Greg Martin:I sit on several boards through my other funds. My first piece of advice to everybody, is survival is paramount. Cash is king. Anything you can do to survive and sustain your business operations, to keep your team together, that is the most important thing. You don't need to talk about growth. Growth is not important. Survival is the most important thing. We don't know what is going to happen, how long this economic shutdown is going to last, what life is going to be like in the new normal. You have to figure out how to survive. That's the only thing that matters. Cash is king, so shore up your balance sheet as much as you can. Reduce your expenses, which is obviously incredibly important, and have a single focus on survival right now. Obviously, that means different things for different companies depending on their life cycle. However, if you survive, you will be in a great position to thrive. We've seen that through a few cycles before. The survivors end up stronger.
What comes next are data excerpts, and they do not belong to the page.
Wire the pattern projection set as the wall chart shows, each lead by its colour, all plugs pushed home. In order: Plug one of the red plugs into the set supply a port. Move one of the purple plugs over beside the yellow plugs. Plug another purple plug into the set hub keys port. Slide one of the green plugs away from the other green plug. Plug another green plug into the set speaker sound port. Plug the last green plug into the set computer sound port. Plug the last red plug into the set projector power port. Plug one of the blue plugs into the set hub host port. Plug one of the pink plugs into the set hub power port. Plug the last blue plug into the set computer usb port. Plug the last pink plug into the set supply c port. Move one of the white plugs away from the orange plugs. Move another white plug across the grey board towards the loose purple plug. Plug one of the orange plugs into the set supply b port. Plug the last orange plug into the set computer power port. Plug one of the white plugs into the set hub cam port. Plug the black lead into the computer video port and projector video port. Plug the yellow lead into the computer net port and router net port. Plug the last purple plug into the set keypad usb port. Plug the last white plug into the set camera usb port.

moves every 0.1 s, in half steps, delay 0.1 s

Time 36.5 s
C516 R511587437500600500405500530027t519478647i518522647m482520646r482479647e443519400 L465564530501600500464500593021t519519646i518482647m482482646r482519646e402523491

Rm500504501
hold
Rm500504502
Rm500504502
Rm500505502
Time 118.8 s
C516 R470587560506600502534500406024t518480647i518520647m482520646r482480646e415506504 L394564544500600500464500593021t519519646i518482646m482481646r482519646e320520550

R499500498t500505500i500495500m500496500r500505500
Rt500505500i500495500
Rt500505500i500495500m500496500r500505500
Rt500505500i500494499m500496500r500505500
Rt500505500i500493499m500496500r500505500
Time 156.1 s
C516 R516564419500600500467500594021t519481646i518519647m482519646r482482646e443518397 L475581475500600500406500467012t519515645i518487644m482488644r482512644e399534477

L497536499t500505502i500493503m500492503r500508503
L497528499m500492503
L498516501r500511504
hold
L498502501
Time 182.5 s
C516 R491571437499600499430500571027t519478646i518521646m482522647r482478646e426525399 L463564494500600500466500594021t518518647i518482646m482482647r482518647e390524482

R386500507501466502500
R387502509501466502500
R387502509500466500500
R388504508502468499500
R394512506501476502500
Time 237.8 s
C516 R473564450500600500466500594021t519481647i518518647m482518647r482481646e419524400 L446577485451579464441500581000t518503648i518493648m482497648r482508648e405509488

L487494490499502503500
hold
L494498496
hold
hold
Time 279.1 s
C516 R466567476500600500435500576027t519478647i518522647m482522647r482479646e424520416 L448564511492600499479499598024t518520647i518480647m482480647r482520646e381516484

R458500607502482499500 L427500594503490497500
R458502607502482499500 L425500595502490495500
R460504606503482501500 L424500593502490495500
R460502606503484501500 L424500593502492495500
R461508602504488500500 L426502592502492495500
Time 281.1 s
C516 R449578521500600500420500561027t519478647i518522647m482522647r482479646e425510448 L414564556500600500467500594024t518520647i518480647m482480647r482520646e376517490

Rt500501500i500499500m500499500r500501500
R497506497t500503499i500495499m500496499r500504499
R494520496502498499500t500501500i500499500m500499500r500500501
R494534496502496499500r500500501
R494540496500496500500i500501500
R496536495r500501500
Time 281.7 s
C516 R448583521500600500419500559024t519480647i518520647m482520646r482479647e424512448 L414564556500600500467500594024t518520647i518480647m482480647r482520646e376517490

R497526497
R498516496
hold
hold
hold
What doesn't kill you makes you stronger, as the saying goes. I think that's particularly true in situations like this. You will have less competition, you will have more loyal employees, and you will probably have created a much more lean and mean operating environment in your company. That will enable you to operate better in the future. I've seen it time and time again, companies that get through difficult patches come out stronger. It's a tough message, obviously, because reducing costs has a lot of emotional toll. When you're letting go of employees and reducing perks, it's not an easy thing for people to do. However, the rewards of doing it are clear. The most important thing, is to be three when things start to get going again, because there are rewards at the point for those that survive.

Thanks!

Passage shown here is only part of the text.